【曲紹介】Winger / Seventeen

ウィンガー / セヴンティーン (1988)

1987年にニューヨークで結成されたロックバンド。
1988年に発表されたデビューアルバム[Winger]の3曲目に収録されています。

卓越したテクニックを持ったメンバー達がキャッチーなグラムメタルを演奏するユニークな発想が話題となり、全米チャートを賑わせたバンドです。
Alice Cooperのバックバンドで活躍していたベーシストのKip WIngerとキーボードのPaul Taylorのコンビに、セッションギタリストとしてEric ClaptonやBob Dylanとの共演の経験もあるReb Beachと、フュージョン界での重鎮バンドDixie DregsのドラマーであるRod Morgensteinが合流して結成されました。

そんなメンバーが集まってやろうとしたのが、1987年当時アメリカのヒットチャートを騒がせていたヘアメタルでした。
煌びやかな衣装に身を包み、シンプルでキャッチーなナンバーをプレイするかと思えば、各メンバーのテクニックを嫌味なく盛り込んだ独特な音楽性が大きな話題となりました。
その中でもシングルカットされて全米でもヒットとなった代表曲がこちら!

何も考えずに聴けば、明るくて能天気なヘアメタルど真ん中なサウンドですが、休符を巧みに使ったテクニカルなAメロのバッキングを聴けば、自身の大きな勘違いに気が付きます。
実際にプレイをすると忙しくて頭の中がパニックになりそうなことを、歌のバッキングでサラリとやってのけるところが、只者ではありません。

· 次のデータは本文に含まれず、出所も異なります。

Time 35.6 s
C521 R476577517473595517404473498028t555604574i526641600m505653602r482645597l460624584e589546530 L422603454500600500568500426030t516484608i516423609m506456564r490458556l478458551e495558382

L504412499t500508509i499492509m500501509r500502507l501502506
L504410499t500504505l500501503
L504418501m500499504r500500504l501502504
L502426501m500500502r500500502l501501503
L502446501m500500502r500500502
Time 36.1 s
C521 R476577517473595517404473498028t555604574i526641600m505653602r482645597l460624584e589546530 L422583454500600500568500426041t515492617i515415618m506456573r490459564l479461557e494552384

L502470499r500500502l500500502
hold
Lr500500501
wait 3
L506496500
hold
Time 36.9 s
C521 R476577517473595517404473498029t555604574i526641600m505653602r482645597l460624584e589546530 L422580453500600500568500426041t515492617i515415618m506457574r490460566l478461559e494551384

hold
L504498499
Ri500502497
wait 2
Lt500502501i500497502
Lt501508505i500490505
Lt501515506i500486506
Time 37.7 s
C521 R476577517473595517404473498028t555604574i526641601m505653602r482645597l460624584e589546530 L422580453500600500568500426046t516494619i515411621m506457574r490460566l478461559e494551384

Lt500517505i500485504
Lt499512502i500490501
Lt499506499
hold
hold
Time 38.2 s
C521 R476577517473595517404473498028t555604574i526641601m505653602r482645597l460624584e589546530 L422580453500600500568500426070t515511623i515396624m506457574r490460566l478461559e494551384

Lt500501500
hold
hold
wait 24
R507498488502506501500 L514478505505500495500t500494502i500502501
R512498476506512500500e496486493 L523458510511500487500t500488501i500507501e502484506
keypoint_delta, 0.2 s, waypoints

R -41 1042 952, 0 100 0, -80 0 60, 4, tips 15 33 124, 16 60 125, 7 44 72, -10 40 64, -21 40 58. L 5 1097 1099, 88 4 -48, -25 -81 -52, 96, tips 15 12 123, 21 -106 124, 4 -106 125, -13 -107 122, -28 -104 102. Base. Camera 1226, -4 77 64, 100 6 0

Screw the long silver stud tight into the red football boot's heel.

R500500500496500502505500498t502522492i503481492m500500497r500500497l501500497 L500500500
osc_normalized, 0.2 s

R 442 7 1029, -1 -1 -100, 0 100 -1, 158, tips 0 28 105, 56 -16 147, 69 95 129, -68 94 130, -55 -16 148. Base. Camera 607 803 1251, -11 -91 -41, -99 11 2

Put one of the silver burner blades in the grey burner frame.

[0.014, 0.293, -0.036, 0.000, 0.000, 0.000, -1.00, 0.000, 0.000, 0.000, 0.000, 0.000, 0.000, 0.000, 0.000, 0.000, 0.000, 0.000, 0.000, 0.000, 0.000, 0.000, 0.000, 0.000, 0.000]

もちろん、歌をしっかりと大切にしており、サビのメロディはしっかりとキャッチーで覚えやすく、ライブでのシンガロングを前提として作り込まれています。
メインのギターリフとサビのメロディを上手くリンクさせて印象づけているのですが、実際にリズムを正確に弾くとなると相当なテクニックを要します。
元々はロックではなくジャズ畑にいたReb Beachならではのプレイです。
彼のプレイは、非常に丁寧でありながらもギターソロになった途端に速弾きを交えたとても華のある派手なプレイを披露するので、メリハリを感じさせるバランスの良いプレイです。

地味ながらも要所要所で存在感を示しているのがRod Morgensteinです。
シンプルなプレイに徹しているかと思えば、ギターソロの終わりや曲がフェードアウトする直前でスネアとバスドラムのビートの位置をひっくり返す非常に高度なテクニックを用いています。
ヒットチャートに挙がるような楽曲でするようなプレイとは到底思えないのですが、一瞬だけチラリと見せてその後は何事もなかったかのように普段のプレイに戻るあたりが、彼が別格のドラマーとして尊敬される要因になっています。

軽薄と思われがちなヘアメタル中を、高度な演奏技術をもってこれ以上なく硬派に料理した名曲です。